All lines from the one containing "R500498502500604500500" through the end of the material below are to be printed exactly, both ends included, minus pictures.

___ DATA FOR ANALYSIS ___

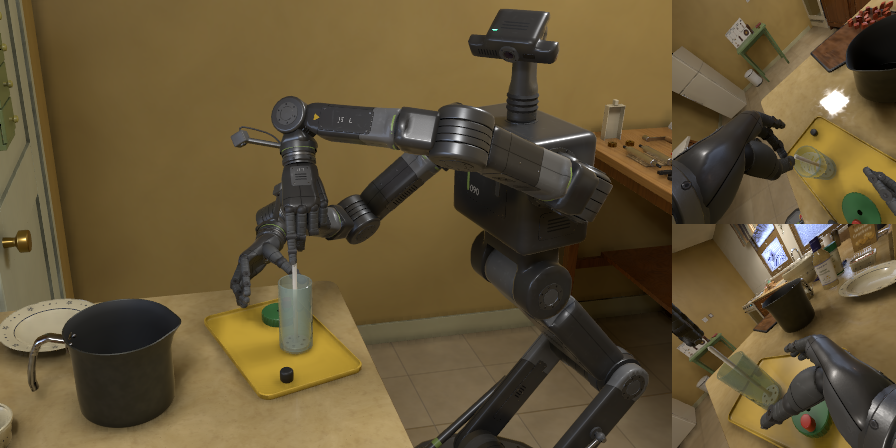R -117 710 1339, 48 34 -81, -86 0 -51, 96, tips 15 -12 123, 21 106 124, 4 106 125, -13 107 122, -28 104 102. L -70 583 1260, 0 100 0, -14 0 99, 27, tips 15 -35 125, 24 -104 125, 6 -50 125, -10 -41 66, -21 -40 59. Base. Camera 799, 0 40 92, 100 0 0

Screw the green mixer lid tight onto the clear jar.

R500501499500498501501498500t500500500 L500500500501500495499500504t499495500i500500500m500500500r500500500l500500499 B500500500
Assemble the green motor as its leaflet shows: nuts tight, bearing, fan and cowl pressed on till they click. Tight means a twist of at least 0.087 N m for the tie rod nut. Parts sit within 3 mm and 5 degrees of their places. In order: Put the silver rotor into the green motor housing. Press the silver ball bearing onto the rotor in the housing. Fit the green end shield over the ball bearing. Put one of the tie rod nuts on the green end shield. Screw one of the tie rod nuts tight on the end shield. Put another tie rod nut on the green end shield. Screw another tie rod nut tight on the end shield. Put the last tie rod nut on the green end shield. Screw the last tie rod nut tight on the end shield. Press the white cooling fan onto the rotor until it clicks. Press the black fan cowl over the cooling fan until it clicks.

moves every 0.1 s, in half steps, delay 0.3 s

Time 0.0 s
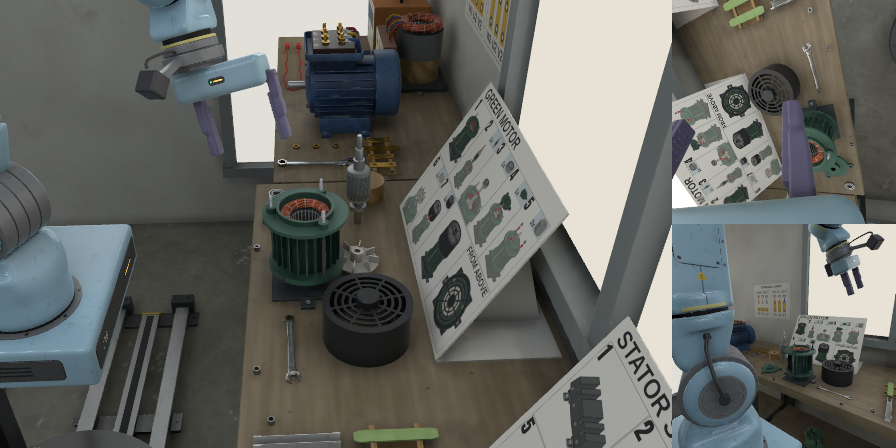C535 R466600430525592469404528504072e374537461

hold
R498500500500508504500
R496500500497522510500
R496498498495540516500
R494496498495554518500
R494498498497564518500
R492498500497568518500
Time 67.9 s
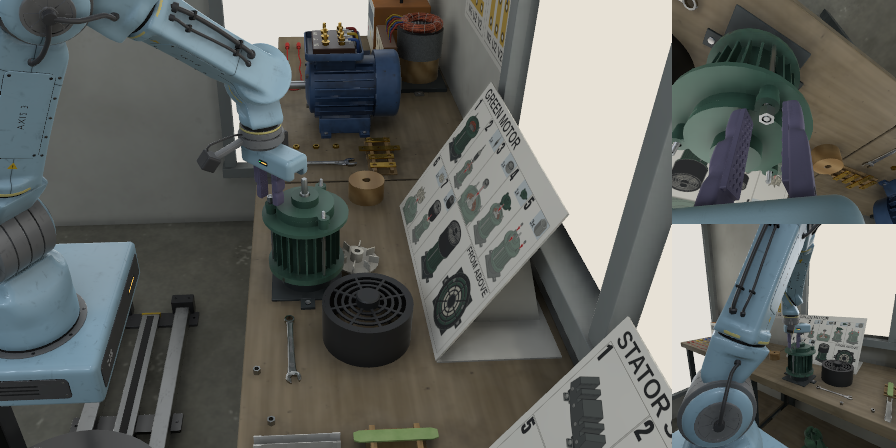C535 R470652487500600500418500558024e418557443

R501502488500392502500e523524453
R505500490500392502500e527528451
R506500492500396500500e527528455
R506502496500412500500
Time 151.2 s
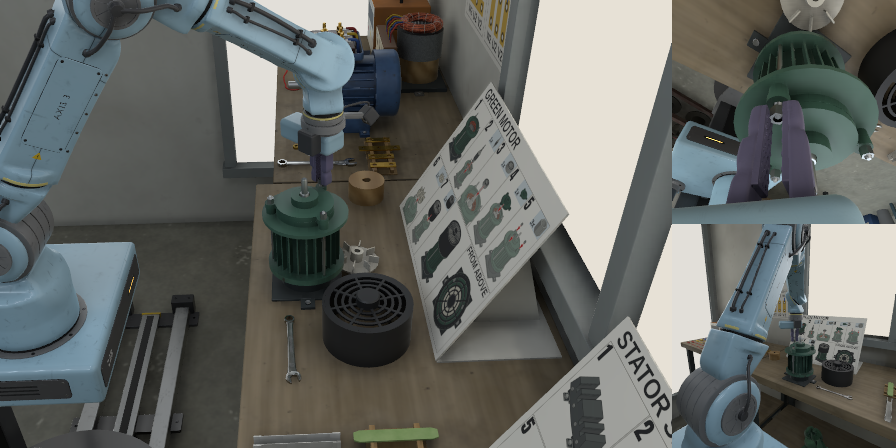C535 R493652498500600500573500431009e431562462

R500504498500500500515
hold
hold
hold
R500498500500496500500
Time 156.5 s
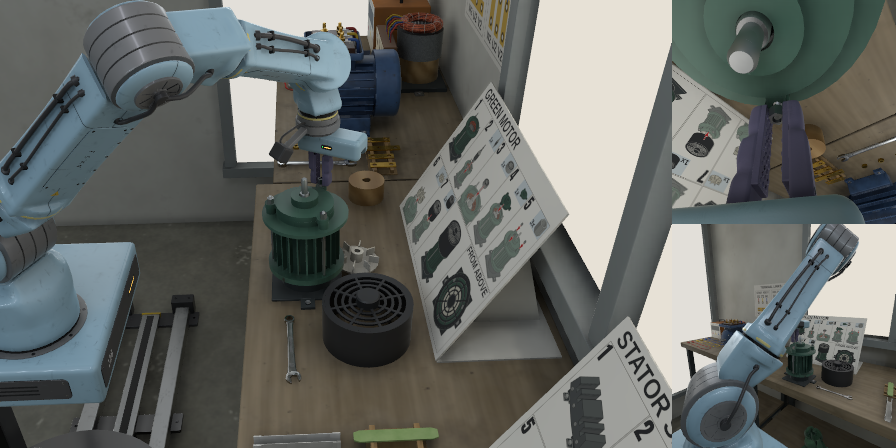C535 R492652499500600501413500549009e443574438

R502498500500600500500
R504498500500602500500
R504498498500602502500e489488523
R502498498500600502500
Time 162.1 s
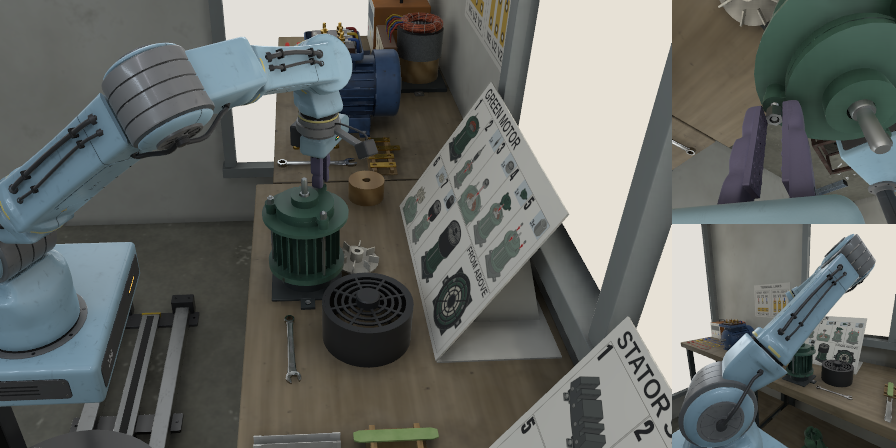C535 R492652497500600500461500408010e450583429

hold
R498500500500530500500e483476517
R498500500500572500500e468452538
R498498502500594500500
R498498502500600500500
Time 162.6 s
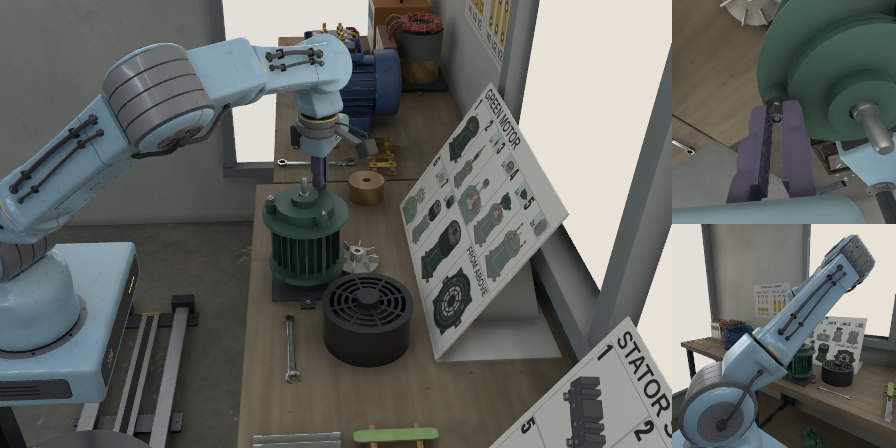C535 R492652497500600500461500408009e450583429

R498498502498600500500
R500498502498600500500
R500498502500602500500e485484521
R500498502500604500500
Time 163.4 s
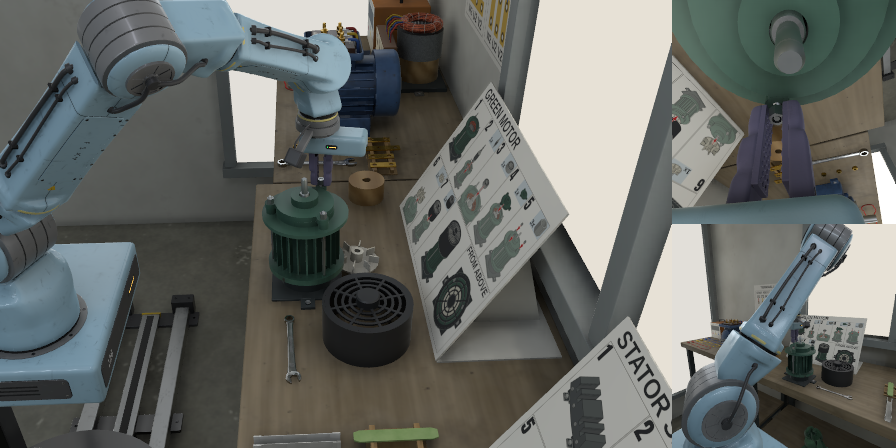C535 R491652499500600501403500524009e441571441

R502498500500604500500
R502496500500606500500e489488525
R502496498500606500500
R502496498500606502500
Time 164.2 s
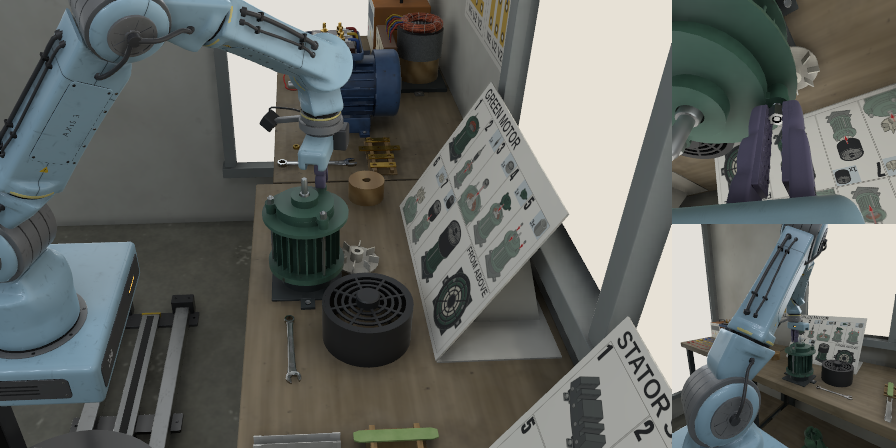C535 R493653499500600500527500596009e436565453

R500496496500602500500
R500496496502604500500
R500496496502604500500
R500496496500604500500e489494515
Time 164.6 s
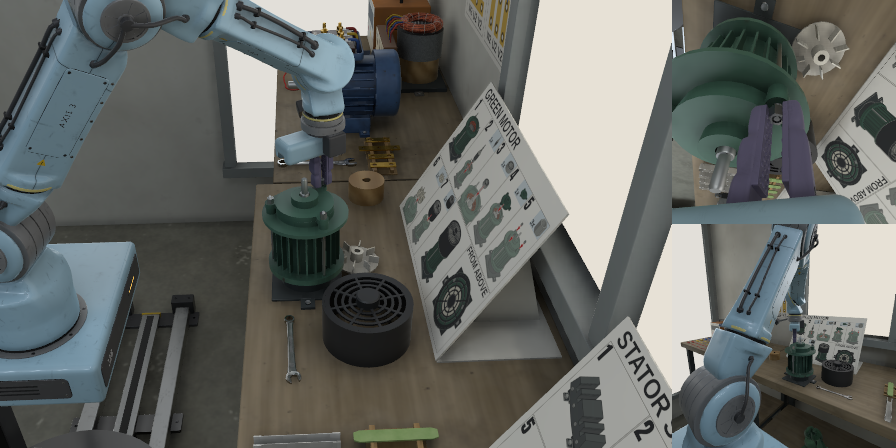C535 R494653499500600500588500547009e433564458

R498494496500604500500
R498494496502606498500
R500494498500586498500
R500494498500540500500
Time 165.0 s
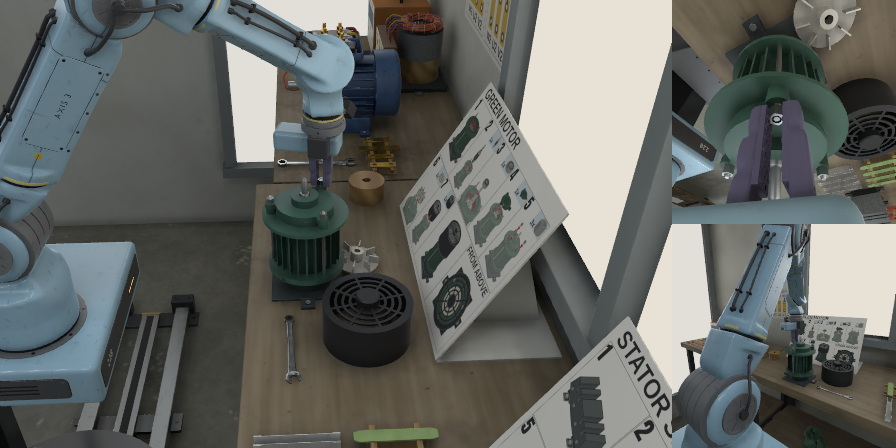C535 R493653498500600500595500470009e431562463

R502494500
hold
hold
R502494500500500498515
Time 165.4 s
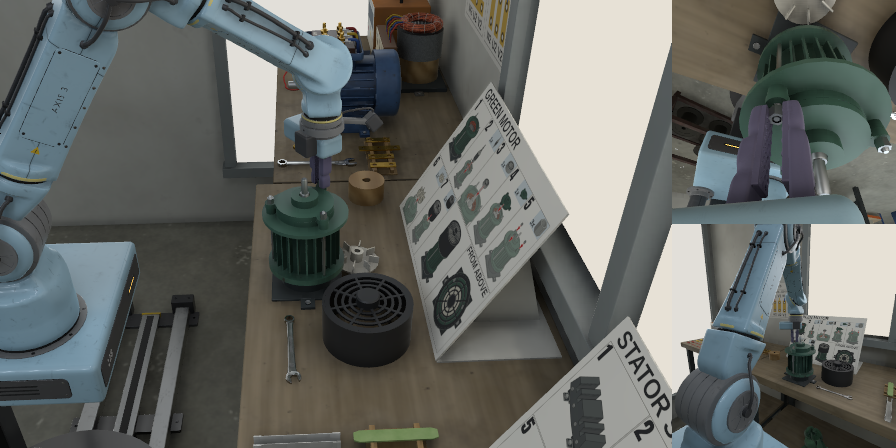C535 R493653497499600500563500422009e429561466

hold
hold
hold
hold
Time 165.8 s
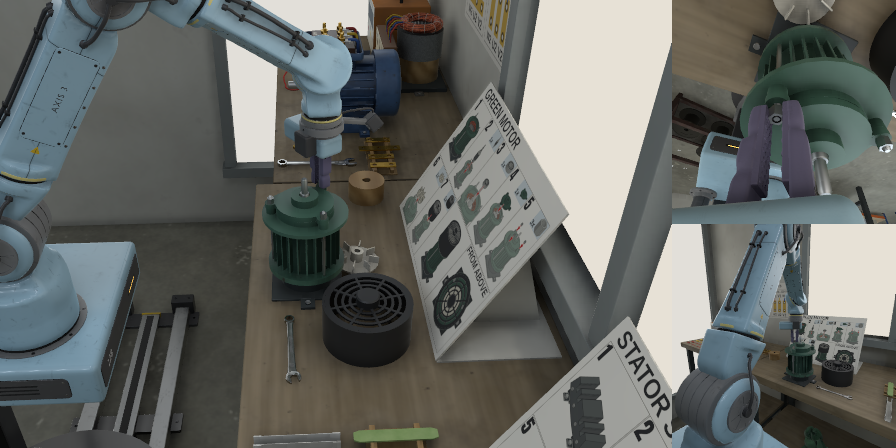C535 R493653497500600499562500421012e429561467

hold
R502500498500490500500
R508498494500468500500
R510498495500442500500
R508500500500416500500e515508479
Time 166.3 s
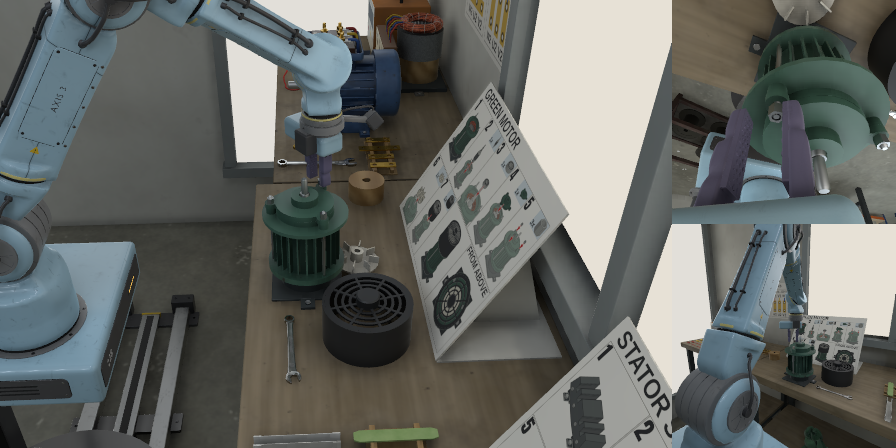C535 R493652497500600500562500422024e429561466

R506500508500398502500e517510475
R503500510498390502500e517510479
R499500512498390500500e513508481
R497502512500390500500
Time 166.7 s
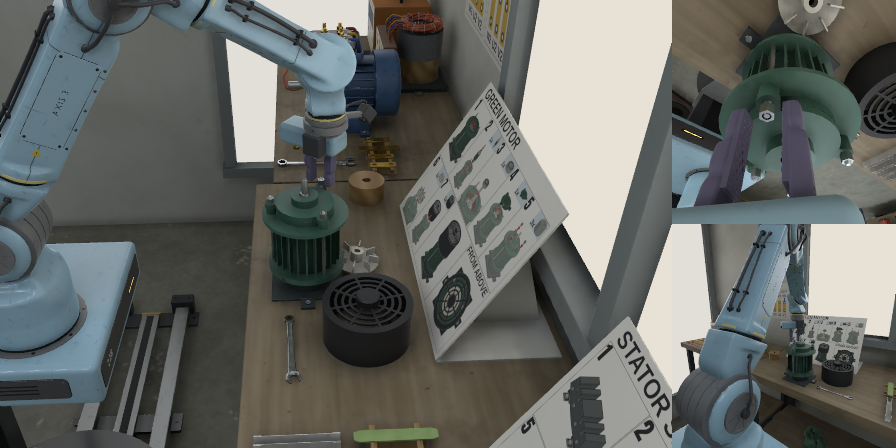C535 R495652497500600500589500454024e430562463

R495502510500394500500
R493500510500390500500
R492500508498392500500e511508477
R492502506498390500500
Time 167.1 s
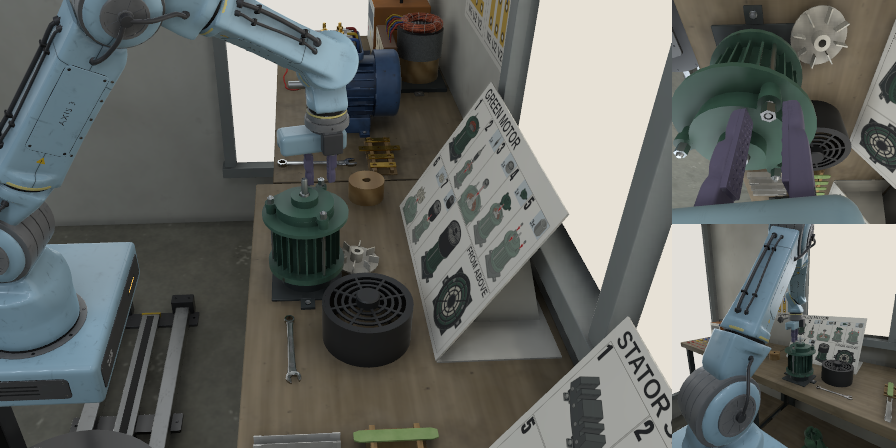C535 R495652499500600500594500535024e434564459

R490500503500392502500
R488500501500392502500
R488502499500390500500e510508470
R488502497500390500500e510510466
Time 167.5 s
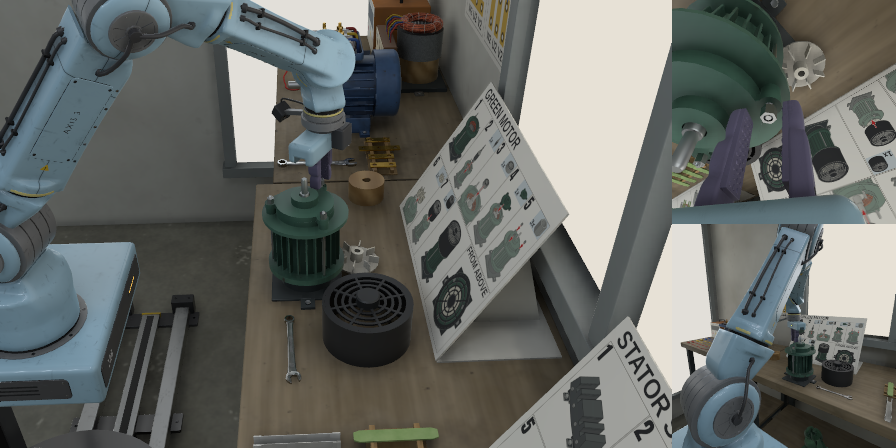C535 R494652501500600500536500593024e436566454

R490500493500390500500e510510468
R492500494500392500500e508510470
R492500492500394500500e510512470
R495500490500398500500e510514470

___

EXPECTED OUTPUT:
R500498502500604500500
Time 163.4 s
C535 R491652499500600501403500524009e441571441

R502498500500604500500
R502496500500606500500e489488525
R502496498500606500500
R502496498500606502500
Time 164.2 s
C535 R493653499500600500527500596009e436565453

R500496496500602500500
R500496496502604500500
R500496496502604500500
R500496496500604500500e489494515
Time 164.6 s
C535 R494653499500600500588500547009e433564458

R498494496500604500500
R498494496502606498500
R500494498500586498500
R500494498500540500500
Time 165.0 s
C535 R493653498500600500595500470009e431562463

R502494500
hold
hold
R502494500500500498515
Time 165.4 s
C535 R493653497499600500563500422009e429561466

hold
hold
hold
hold
Time 165.8 s
C535 R493653497500600499562500421012e429561467

hold
R502500498500490500500
R508498494500468500500
R510498495500442500500
R508500500500416500500e515508479
Time 166.3 s
C535 R493652497500600500562500422024e429561466

R506500508500398502500e517510475
R503500510498390502500e517510479
R499500512498390500500e513508481
R497502512500390500500
Time 166.7 s
C535 R495652497500600500589500454024e430562463

R495502510500394500500
R493500510500390500500
R492500508498392500500e511508477
R492502506498390500500
Time 167.1 s
C535 R495652499500600500594500535024e434564459

R490500503500392502500
R488500501500392502500
R488502499500390500500e510508470
R488502497500390500500e510510466
Time 167.5 s
C535 R494652501500600500536500593024e436566454

R490500493500390500500e510510468
R492500494500392500500e508510470
R492500492500394500500e510512470
R495500490500398500500e510514470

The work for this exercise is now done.